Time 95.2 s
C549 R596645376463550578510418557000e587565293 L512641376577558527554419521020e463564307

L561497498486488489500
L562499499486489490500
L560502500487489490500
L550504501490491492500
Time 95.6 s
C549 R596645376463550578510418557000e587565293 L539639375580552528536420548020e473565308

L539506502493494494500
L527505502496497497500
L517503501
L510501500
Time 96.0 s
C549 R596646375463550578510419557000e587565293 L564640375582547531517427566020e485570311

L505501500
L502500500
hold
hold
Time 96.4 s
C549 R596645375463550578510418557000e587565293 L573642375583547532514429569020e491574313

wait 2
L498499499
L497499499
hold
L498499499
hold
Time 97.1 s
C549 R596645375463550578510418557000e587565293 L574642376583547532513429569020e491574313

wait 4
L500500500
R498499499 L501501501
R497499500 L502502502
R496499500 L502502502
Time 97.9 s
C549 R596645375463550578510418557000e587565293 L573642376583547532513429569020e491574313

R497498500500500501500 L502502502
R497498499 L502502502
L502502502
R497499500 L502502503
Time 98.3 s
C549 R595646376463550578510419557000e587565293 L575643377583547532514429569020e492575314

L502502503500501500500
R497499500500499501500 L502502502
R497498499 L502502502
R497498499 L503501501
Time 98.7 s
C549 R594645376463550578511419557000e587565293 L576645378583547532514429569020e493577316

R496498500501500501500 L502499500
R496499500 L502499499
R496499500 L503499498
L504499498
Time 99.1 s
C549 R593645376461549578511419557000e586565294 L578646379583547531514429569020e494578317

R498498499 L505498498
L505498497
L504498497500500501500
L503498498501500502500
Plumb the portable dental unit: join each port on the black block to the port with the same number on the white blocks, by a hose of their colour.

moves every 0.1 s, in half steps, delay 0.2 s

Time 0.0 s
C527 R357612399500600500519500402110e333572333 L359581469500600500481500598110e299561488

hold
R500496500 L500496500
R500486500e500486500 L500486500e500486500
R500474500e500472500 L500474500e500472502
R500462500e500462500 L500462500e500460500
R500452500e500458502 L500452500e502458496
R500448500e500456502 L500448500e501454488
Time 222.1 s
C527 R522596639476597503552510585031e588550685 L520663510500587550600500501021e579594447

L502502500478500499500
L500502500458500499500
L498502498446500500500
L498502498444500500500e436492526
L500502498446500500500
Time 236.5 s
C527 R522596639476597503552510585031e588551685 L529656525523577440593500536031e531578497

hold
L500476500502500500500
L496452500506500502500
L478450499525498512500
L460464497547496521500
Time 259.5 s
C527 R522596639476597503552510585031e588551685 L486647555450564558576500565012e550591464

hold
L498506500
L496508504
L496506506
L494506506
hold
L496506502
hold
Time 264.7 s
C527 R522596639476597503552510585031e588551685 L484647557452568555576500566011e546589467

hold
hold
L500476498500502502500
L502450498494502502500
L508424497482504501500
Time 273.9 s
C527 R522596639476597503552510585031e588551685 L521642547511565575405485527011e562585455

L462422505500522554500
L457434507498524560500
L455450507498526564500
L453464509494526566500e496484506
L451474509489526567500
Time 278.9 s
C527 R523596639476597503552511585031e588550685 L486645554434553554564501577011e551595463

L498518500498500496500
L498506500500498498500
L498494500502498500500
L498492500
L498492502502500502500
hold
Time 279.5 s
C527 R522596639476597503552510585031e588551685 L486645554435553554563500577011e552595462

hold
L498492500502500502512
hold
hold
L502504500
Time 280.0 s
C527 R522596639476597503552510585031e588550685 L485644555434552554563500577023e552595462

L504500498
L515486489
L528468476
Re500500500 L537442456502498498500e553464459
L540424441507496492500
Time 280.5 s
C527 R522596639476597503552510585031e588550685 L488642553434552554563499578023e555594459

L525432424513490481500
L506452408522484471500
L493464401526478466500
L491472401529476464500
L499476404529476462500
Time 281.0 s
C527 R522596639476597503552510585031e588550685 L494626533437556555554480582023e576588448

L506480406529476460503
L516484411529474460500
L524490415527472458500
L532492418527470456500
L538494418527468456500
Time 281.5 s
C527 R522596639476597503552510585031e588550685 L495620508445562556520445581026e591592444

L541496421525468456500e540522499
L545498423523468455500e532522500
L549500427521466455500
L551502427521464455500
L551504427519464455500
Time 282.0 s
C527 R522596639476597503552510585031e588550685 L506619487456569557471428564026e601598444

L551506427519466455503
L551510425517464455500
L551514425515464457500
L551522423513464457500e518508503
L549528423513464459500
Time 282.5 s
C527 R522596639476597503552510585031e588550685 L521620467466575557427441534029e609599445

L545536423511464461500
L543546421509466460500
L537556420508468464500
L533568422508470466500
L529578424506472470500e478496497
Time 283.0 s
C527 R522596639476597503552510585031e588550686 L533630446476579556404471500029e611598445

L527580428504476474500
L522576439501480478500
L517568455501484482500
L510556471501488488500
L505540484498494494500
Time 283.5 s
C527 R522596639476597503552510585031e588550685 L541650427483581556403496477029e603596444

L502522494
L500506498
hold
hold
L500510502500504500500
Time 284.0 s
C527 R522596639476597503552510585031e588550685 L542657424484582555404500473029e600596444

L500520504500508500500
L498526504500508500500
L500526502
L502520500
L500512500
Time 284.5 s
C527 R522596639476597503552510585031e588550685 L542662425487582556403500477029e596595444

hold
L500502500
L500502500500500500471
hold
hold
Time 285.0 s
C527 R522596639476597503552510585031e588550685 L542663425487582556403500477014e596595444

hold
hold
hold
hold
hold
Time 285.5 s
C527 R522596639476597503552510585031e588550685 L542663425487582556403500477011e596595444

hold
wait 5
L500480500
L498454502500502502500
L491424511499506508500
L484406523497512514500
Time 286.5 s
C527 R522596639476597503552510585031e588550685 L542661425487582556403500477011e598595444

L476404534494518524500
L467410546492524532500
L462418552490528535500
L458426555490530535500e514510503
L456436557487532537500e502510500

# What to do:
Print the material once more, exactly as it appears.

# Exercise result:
Time 95.2 s
C549 R596645376463550578510418557000e587565293 L512641376577558527554419521020e463564307

L561497498486488489500
L562499499486489490500
L560502500487489490500
L550504501490491492500
Time 95.6 s
C549 R596645376463550578510418557000e587565293 L539639375580552528536420548020e473565308

L539506502493494494500
L527505502496497497500
L517503501
L510501500
Time 96.0 s
C549 R596646375463550578510419557000e587565293 L564640375582547531517427566020e485570311

L505501500
L502500500
hold
hold
Time 96.4 s
C549 R596645375463550578510418557000e587565293 L573642375583547532514429569020e491574313

wait 2
L498499499
L497499499
hold
L498499499
hold
Time 97.1 s
C549 R596645375463550578510418557000e587565293 L574642376583547532513429569020e491574313

wait 4
L500500500
R498499499 L501501501
R497499500 L502502502
R496499500 L502502502
Time 97.9 s
C549 R596645375463550578510418557000e587565293 L573642376583547532513429569020e491574313

R497498500500500501500 L502502502
R497498499 L502502502
L502502502
R497499500 L502502503
Time 98.3 s
C549 R595646376463550578510419557000e587565293 L575643377583547532514429569020e492575314

L502502503500501500500
R497499500500499501500 L502502502
R497498499 L502502502
R497498499 L503501501
Time 98.7 s
C549 R594645376463550578511419557000e587565293 L576645378583547532514429569020e493577316

R496498500501500501500 L502499500
R496499500 L502499499
R496499500 L503499498
L504499498
Time 99.1 s
C549 R593645376461549578511419557000e586565294 L578646379583547531514429569020e494578317

R498498499 L505498498
L505498497
L504498497500500501500
L503498498501500502500
Plumb the portable dental unit: join each port on the black block to the port with the same number on the white blocks, by a hose of their colour.

moves every 0.1 s, in half steps, delay 0.2 s

Time 0.0 s
C527 R357612399500600500519500402110e333572333 L359581469500600500481500598110e299561488

hold
R500496500 L500496500
R500486500e500486500 L500486500e500486500
R500474500e500472500 L500474500e500472502
R500462500e500462500 L500462500e500460500
R500452500e500458502 L500452500e502458496
R500448500e500456502 L500448500e501454488
Time 222.1 s
C527 R522596639476597503552510585031e588550685 L520663510500587550600500501021e579594447

L502502500478500499500
L500502500458500499500
L498502498446500500500
L498502498444500500500e436492526
L500502498446500500500
Time 236.5 s
C527 R522596639476597503552510585031e588551685 L529656525523577440593500536031e531578497

hold
L500476500502500500500
L496452500506500502500
L478450499525498512500
L460464497547496521500
Time 259.5 s
C527 R522596639476597503552510585031e588551685 L486647555450564558576500565012e550591464

hold
L498506500
L496508504
L496506506
L494506506
hold
L496506502
hold
Time 264.7 s
C527 R522596639476597503552510585031e588551685 L484647557452568555576500566011e546589467

hold
hold
L500476498500502502500
L502450498494502502500
L508424497482504501500
Time 273.9 s
C527 R522596639476597503552510585031e588551685 L521642547511565575405485527011e562585455

L462422505500522554500
L457434507498524560500
L455450507498526564500
L453464509494526566500e496484506
L451474509489526567500
Time 278.9 s
C527 R523596639476597503552511585031e588550685 L486645554434553554564501577011e551595463

L498518500498500496500
L498506500500498498500
L498494500502498500500
L498492500
L498492502502500502500
hold
Time 279.5 s
C527 R522596639476597503552510585031e588551685 L486645554435553554563500577011e552595462

hold
L498492500502500502512
hold
hold
L502504500
Time 280.0 s
C527 R522596639476597503552510585031e588550685 L485644555434552554563500577023e552595462

L504500498
L515486489
L528468476
Re500500500 L537442456502498498500e553464459
L540424441507496492500
Time 280.5 s
C527 R522596639476597503552510585031e588550685 L488642553434552554563499578023e555594459

L525432424513490481500
L506452408522484471500
L493464401526478466500
L491472401529476464500
L499476404529476462500
Time 281.0 s
C527 R522596639476597503552510585031e588550685 L494626533437556555554480582023e576588448

L506480406529476460503
L516484411529474460500
L524490415527472458500
L532492418527470456500
L538494418527468456500
Time 281.5 s
C527 R522596639476597503552510585031e588550685 L495620508445562556520445581026e591592444

L541496421525468456500e540522499
L545498423523468455500e532522500
L549500427521466455500
L551502427521464455500
L551504427519464455500
Time 282.0 s
C527 R522596639476597503552510585031e588550685 L506619487456569557471428564026e601598444

L551506427519466455503
L551510425517464455500
L551514425515464457500
L551522423513464457500e518508503
L549528423513464459500
Time 282.5 s
C527 R522596639476597503552510585031e588550685 L521620467466575557427441534029e609599445

L545536423511464461500
L543546421509466460500
L537556420508468464500
L533568422508470466500
L529578424506472470500e478496497
Time 283.0 s
C527 R522596639476597503552510585031e588550686 L533630446476579556404471500029e611598445

L527580428504476474500
L522576439501480478500
L517568455501484482500
L510556471501488488500
L505540484498494494500
Time 283.5 s
C527 R522596639476597503552510585031e588550685 L541650427483581556403496477029e603596444

L502522494
L500506498
hold
hold
L500510502500504500500
Time 284.0 s
C527 R522596639476597503552510585031e588550685 L542657424484582555404500473029e600596444

L500520504500508500500
L498526504500508500500
L500526502
L502520500
L500512500
Time 284.5 s
C527 R522596639476597503552510585031e588550685 L542662425487582556403500477029e596595444

hold
L500502500
L500502500500500500471
hold
hold
Time 285.0 s
C527 R522596639476597503552510585031e588550685 L542663425487582556403500477014e596595444

hold
hold
hold
hold
hold
Time 285.5 s
C527 R522596639476597503552510585031e588550685 L542663425487582556403500477011e596595444

hold
wait 5
L500480500
L498454502500502502500
L491424511499506508500
L484406523497512514500
Time 286.5 s
C527 R522596639476597503552510585031e588550685 L542661425487582556403500477011e598595444

L476404534494518524500
L467410546492524532500
L462418552490528535500
L458426555490530535500e514510503
L456436557487532537500e502510500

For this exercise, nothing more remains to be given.